Life in the Early Christian Community
In brief
The first Christians were known less for their arguments than for the way they lived. The Book of Acts describes a community that gathered constantly for teaching, prayer, and the breaking of bread, held its goods loosely enough to meet every need, and grew daily. Outsiders noticed. Even hostile witnesses remarked on Christians' care for the poor, their courage in famine and plague, and their refusal to abandon the sick, the widowed, or unwanted infants. Their common life was itself a kind of preaching.
The pattern in Acts
Luke gives a portrait of the Jerusalem community in a single sentence: "they continued stedfastly in the apostles' doctrine and fellowship, and in breaking of bread, and in prayers" (Acts 2:42). Those four things — teaching, common life, the Eucharist, and prayer — remained the shape of Christian life ever after. Around them grew a startling generosity: believers "had all things common," selling possessions and goods and distributing to each "as every man had need" (Acts 2:44-45; 4:34-35).
This sharing is easy to misread. It was not an enforced system that abolished private property, but a freely offered love. When Ananias lied about a gift, Peter reminded him that the land and its price had been his own to keep or give (Acts 5:4); the sin was the deceit, not the keeping. The early community's radical open-handedness flowed from conviction, not compulsion — and it was effective enough that, as Acts says of a later community, "neither was there any among them that lacked."
How they worshiped
The Christians gathered on the first day of the week — the Lord's Day, the day of the Resurrection — for the Eucharist, the breaking of bread that was the heart of their assembly. Entry into the community came through baptism. Alongside the Eucharist, the early churches held the agape or "love feast," a common meal expressing their fellowship.

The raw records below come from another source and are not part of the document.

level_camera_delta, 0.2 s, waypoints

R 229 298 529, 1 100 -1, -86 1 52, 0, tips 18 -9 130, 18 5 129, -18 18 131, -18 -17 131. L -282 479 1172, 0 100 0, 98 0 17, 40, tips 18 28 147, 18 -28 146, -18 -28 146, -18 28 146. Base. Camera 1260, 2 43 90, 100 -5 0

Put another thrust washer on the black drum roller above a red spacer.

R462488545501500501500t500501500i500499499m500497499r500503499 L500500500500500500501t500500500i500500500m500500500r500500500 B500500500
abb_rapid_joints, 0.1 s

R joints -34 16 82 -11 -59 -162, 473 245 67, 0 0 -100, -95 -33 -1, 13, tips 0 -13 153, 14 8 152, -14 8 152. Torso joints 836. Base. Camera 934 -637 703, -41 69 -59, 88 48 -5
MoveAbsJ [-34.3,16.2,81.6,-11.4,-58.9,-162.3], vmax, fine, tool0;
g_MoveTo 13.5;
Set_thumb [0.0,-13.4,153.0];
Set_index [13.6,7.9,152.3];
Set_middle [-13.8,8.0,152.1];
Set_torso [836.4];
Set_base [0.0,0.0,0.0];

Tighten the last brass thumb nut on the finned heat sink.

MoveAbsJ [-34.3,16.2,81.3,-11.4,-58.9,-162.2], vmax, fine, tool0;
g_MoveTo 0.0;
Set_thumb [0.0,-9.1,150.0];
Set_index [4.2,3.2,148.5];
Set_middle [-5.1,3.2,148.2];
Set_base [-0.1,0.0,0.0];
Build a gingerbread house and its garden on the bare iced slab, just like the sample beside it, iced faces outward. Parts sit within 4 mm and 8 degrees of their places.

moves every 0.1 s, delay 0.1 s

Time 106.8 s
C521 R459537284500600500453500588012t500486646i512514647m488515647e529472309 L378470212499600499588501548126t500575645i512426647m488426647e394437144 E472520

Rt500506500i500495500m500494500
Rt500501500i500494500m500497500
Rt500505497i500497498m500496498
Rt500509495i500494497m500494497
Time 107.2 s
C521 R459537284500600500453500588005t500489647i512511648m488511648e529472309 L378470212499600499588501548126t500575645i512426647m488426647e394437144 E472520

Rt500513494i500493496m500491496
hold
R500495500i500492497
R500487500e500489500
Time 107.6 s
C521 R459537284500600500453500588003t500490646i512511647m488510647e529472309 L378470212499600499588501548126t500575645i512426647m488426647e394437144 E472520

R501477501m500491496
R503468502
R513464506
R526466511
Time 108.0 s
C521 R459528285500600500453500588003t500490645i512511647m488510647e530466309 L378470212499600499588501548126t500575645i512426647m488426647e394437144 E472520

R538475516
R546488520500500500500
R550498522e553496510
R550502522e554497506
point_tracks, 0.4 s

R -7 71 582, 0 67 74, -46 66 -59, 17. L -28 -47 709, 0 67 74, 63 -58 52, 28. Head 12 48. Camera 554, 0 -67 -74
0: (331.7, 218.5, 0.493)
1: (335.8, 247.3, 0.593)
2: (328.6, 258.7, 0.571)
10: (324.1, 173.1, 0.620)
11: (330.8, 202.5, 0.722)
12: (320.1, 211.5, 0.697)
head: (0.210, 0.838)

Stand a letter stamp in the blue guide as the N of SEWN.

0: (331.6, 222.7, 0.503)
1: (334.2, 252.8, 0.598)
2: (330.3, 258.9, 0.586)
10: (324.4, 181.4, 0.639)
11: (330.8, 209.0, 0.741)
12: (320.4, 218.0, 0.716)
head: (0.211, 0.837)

A vivid outside-in view survives from the middle of the second century, when Justin Martyr, writing to explain the faith to a pagan emperor, described the Sunday gathering: the memoirs of the apostles and the writings of the prophets are read, the presider preaches, all stand and pray, bread and wine and water are brought and blessed, and a collection is taken up for orphans and widows, the sick, prisoners, and strangers. It is a service any Orthodox Christian would recognize today — Scripture, sermon, Eucharist, and care for the needy, all in one assembly.
Much of this life was lived quietly and, of necessity, out of public view. Christians met in private houses rather than grand buildings, and in Rome they buried and honored their dead in the underground galleries of the catacombs, where the earliest Christian art still survives. Theirs was not yet a religion of great basilicas but of homes, tombs, and small gatherings — and it was precisely there, in the ordinary rhythms of prayer and mutual care, that the faith took root and spread.
A visibly different life
What set Christians apart was less a set of rules than a whole manner of living. An anonymous second-century writer, the author of the Epistle to Diognetus, described them as scattered through the cities of the world yet unlike their neighbors — dwelling in their own countries but only as sojourners, obeying the laws yet surpassing them in their lives. They looked like everyone else and lived like no one else.
That difference showed most in mercy. Christians pooled money to feed the poor, support widows and orphans, ransom captives, and bury the dead who had no one. In times of plague they stayed to nurse the sick — including pagan strangers — when others fled the cities. They refused the widespread practices of abandoning unwanted infants and procuring abortion, receiving instead the children others cast out. This visible charity drew many toward the faith; it also drew suspicion, and in time the hostility that erupted into persecution. The community that shared everything and feared nothing was, to a watching empire, both a wonder and a threat.